To illustrate, imagine that I am your doctor. You have a body rash (which represents the condition of being overweight or obese), and you make an appointment with me to discuss a treatment plan.

During your visit, my office staff uses stigmatizing language and nonverbal signals that make it clear we are annoyed at the idea of dealing with another rash person. We invoke a set of assumptions that dictate the tone of our relationship, including the notions that you are lazy or ignorant or both. You will sense my disgust, which will make you uncomfortable.

Unfortunately, health care providers commonly treat patients who struggle with weight loss by assigning stereotypes, snap judgments, and ingrained negative attributes – including laziness, noncompliance, weakness, and dishonesty.

After this uncomfortable exchange, I will prescribe a treatment program for your rash and explain that it’s quite straightforward and easy to use. I will point you to several resources with pictures of smiling people with beautiful skin who never had a rash to emphasize how wonderful your outcome will be. “It’s just a matter of sticking to it,” I will say.

Back at home, you are excited to start treatment. However, you quickly realize that putting on the cream is unbearable. It burns; your arms and legs feel like they’re on fire shortly after you apply the treatment. You shower and wash off the cream.

A Dismal Conversation

After a few days, you try again. Same result. Your body will not accept the cream without intolerable burning and itching. You return to my office, and we have the following conversation:

You: Doctor, I cannot stick to this plan. My body cannot tolerate the cream.
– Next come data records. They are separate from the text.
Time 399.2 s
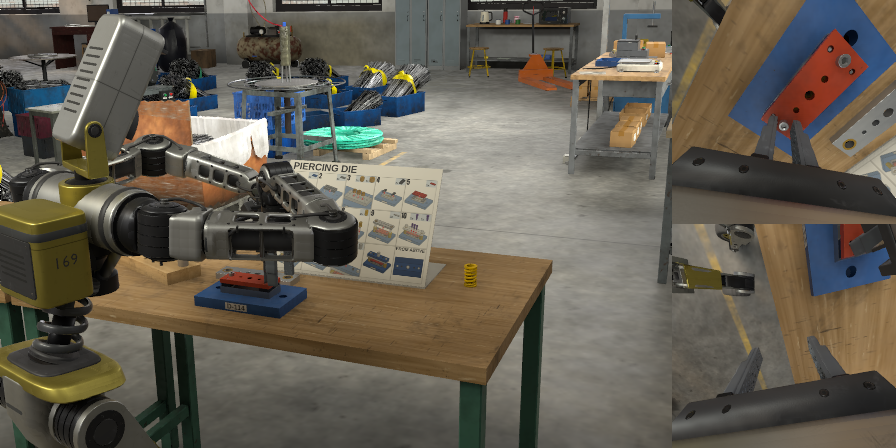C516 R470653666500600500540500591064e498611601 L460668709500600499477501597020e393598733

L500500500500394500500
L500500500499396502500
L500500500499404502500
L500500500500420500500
Me: This is exactly why doctors do not want to deal with rash people. I’m giving you the treatment and you won’t stick to it. I put the cream on myself every morning without an issue.
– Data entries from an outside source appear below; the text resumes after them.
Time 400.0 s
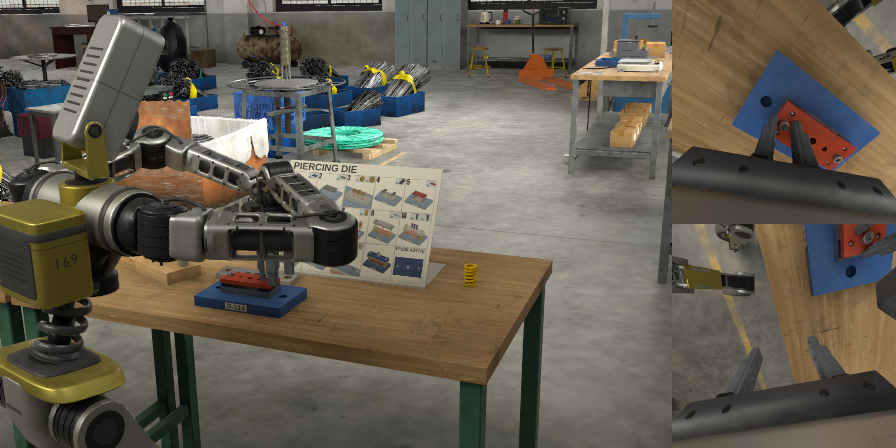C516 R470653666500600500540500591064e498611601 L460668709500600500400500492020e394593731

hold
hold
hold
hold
You: But you don’t have a rash! Putting this cream on when you have a rash is different than putting it on clear skin. I do want to get rid of my rash, but I cannot tolerate this cream.

Me: If you don’t want to follow the treatment, that’s up to you. But it’s not the cream that needs changing. It is your attitude toward sticking with it.

This exchange illustrates prejudicial behavior, bias, and a disconnect between a provider’s perceptions and a patient’s experience.

Prejudice and Bias

For someone who wants to lose weight, the experience of a diet and exercise prescription is not the same as for a lean person on the same program. Perceiving another person’s experience as the same as one’s own when circumstances are different fuels prejudice and bias.

That night, though, you can’t help but wonder: “Is something wrong with me? Maybe my genes or thyroid or something? The cream seems so fun and easy for everyone else.”

At this point, the blame unconscionably lands on the patient. Despite an undeniable explosion of this rash, and abysmal treatment adherence rates while we have been touting the cream, we stubbornly maintain it works. If the rash is expanding, and hundreds of millions of people are failing treatment or relapsing every day, well – it’s their own fault!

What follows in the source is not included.